When the roaches—or at least all those she could trap in the darkness—

were gone, she fasted for a long dark time. Then she ate her pet's undecayed flesh, half hoping even in her numbness that it would poison her. When she first saw the searing blue light of the Investors glaring through the shattered airlock, she crawled back on bony hands and knees, shielding her eyes.

The Investor crewman wore a spacesuit to protect himself from bacteria. She was glad he couldn't smell the reek of her pitch-black crypt. He spoke to her in the fluting language of the Investors, but her translator was dead. She thought then for a moment that they would abandon her, leave her there starved and blinded and half-bald in her webs of shed fiber-hair. But they took her aboard, drenching her with stinging antiseptics, scorching her skin with bacterial ultraviolet rays.
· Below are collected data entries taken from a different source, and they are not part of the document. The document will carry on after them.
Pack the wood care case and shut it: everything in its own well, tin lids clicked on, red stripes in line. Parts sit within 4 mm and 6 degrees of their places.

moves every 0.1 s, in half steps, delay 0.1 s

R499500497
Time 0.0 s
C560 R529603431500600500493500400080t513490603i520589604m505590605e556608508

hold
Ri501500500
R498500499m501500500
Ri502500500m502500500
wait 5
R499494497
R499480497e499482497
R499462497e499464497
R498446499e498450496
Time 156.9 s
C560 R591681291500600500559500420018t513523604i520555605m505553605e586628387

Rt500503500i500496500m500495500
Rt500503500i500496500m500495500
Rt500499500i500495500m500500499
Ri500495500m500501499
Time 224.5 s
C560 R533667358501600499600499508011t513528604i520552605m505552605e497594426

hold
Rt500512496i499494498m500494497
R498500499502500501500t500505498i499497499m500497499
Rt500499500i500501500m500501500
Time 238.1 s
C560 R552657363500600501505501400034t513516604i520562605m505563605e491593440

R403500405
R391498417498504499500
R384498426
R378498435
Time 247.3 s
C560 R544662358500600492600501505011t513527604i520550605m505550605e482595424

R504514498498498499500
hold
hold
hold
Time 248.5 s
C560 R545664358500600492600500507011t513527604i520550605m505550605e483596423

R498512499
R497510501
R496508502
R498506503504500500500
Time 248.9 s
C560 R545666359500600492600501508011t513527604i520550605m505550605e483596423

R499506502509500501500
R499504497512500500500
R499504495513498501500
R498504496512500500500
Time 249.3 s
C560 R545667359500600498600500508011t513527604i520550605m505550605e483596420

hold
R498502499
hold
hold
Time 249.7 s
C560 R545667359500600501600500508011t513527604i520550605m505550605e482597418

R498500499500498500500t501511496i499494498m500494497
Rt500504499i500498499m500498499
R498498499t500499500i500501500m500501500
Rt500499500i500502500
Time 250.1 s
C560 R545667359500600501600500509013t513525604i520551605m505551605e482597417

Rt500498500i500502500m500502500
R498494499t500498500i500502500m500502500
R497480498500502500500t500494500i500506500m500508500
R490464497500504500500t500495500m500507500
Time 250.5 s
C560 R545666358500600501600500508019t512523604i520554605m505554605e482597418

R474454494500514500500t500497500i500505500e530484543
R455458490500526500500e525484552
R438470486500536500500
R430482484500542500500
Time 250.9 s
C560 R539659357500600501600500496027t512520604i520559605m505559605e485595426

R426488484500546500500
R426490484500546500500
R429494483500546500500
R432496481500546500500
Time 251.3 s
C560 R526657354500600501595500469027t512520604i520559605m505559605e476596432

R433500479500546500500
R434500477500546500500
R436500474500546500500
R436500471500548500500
They had the jewel, but that much she already knew. What they wanted—

(this was difficult)—what they wanted to know was what had happened to their mascot. It was hard to understand their gestures and their pidgin scraps of human language. She had done something bad to herself, she knew that. Overdoses in the dark. Struggling in the darkness with a great black beetle of fear that broke the frail meshes of her spider's web. She felt very bad. There was something wrong inside of her. Her malnourished belly was as tight as a drum, and her lungs felt crushed. Her bones felt wrong. Tears wouldn't come. They kept at her. She wanted to die. She wanted their love and understanding. She wanted--Her throat was full. She couldn't talk. Her head tilted back, and her eyes shrank in the searing blaze of the overhead lights. She heard painless cracking noises as her jaws unhinged.

Her breathing stopped. It came as a relief. Antiperistalsis throbbed in her gullet, and her mouth filled with fluid.

A living whiteness oozed from her lips and nostrils. Her skin tingled at its touch, and it flowed over her eyeballs, sealing and soothing them. A great coolness and lassitude soaked into her as wave after wave of translucent liquid swaddled her, gushing over her skin, coating her body. She relaxed, filled with a sensual, sleepy gratitude. She was not hungry. She had plenty of excess mass.

In eight days she broke from the brittle sheets of her cocoon and fluttered out on scaly wings, eager for the leash.

Cicada Queen

It began the night the Queen called off her dogs. I'd been under the dogs for two years, ever since my defection.

My initiation, and my freedom from the dogs, were celebrated at the home of Arvin Kulagin. Kulagin, a wealthy Mechanist, had a large domestic-industrial complex on the outer perimeter of a midsized cylindrical suburb.

Kulagin met me at his door and handed me a gold inhaler. The party was already roaring. The Polycarbon Clique always turned out in force for an initiation.

As usual, my entrance was marked by a subtle freezing up. It was the dogs' fault. Voices were raised to a certain histrionic pitch, people handled their inhalers and drinks with a slightly more studied elegance, and every smile turned my way was bright enough for a team of security experts. Kulagin smiled glassily. "Landau, it's a pleasure. Welcome. I see you've brought the Queen's Percentage." He looked pointedly at the box on my hip.

"Yes," I said. A man under the dogs had no secrets.